Hot-blast stoves of the above-mentioned type, i.e. so-called inner-shaft hot-blast stoves, are associated with a great number of technical problems in the area of transition between the shaft and the cupola, both with regard to the refractory linings and also with regard to the external pressure supporting plate metal casings or covers. Especially in hot-blast stoves of the type including an overlapping or projecting cupola, wherein the larger diameter cupola casing is joined to the shaft casing through a horizontal metal plate in the form of a step that supports the lining of the cupola, disadvantageous stress conditions result in the casing at the area of transition from the shaft to the cupola. On the one hand, the weight of the cupola lining is transmitted with a detrimental leverage through the horizontal plate or step to the metal casing. On the other hand, the stresses generated by the inner pressure of the hot blast stove (up to six atmospheres overpressure in modern installations) are directed through the horizontal plate or step, with the result of further extreme stressing of the metal casing. Additionally, due to relatively large temperature differences, which result from either damage to the lining during operation or atmospheric influences, there may be additional substantial stresses in the metal casing. All such stresses require a considerable expenditure for structural design and materials in order to provide reliable operation of the hot-blast stove.
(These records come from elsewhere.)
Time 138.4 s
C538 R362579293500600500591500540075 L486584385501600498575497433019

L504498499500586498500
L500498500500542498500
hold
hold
Similar disadvantages are present in the hot-blast stove described in German specification DT-OS 2,003,039. Therein the cupola lining rests on brackets or consoles that are attached above a funnel-shaped widened portion widening on the metal casing, so that the weight of the lining likewise acts with a disadvantageous leverage on the metal casing. This disadvantage is amplified by the peak stresses generated through the attachment of the brackets to the metal casing.
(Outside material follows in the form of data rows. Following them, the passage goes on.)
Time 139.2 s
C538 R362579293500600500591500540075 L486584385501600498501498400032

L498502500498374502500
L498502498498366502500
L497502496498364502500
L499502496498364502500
With the above discussion in mind, it is the object of the present invention to provide a simplified structure for a hot-blast stove in the area of transition between the shaft and the cupola thereof, which substantially avoids stress concentrations in the metal casing.
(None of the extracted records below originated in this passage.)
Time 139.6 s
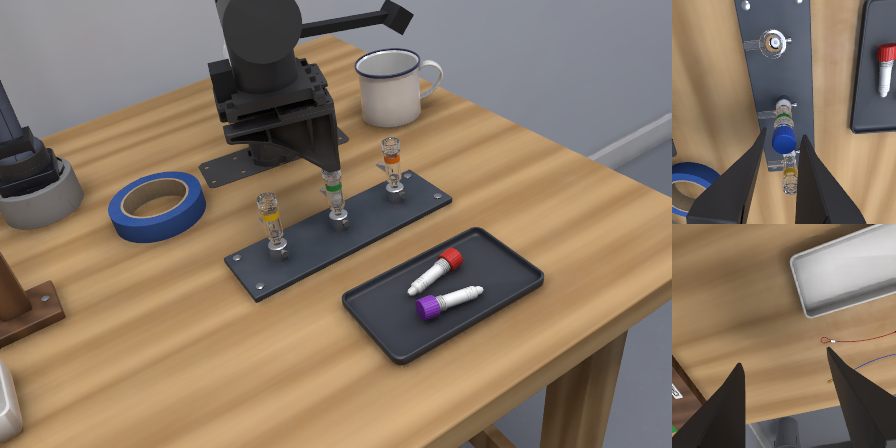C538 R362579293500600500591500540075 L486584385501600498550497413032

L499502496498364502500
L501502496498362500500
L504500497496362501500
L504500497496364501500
This object is achieved in accordance with the present invention by providing, in the funnel-shaped widened portion of the metal shaft casing, a ring-shaped frame including a platform that carries and supports the cupola lining. The frame surrounds the refractory shaft lining and is supported without direct connection to the inner side of the metal shaft casing. With relatively simple structural means it is thus possible to obtain a base which allows independent expansion of the cupola lining and which allows problem-free transition from the shaft lining to the cupola lining. Thus, by proper selection of thickness dimensions of the brickwork and insulating layers, it is possible to insure a relatively uniform and therefore stress-free action of temperature on the metal casing. Further, the metal casing is free of stress concentrations which would otherwise result at areas of change in shape and configuration of the support elements. The metal casing surrounds the lining of the hot-blast stove in the area of transition from the shaft to the cupola, such that it can absorb with optimal cross-sectional dimensions the stresses resulting both from the inner pressure of the hot-blast stove and from the weight of the cupola lining.
It is of great advantage to arrange the ring-shaped supporting frame as a vertical extension of the cylindrical portion of the shaft casing, so that the weight of the cupola lining flows directly into the cylindrical portion of the shaft casing. Accordingly, abutments are circumferentially spaced around and on the inner side of the widened portion of the shaft casing, just above the bottom of the widened portion. The abutments thus fix the ring-shaped supporting frame in a position which is advantageous for the transmission of weight to the cylindrical portion of the shaft casing.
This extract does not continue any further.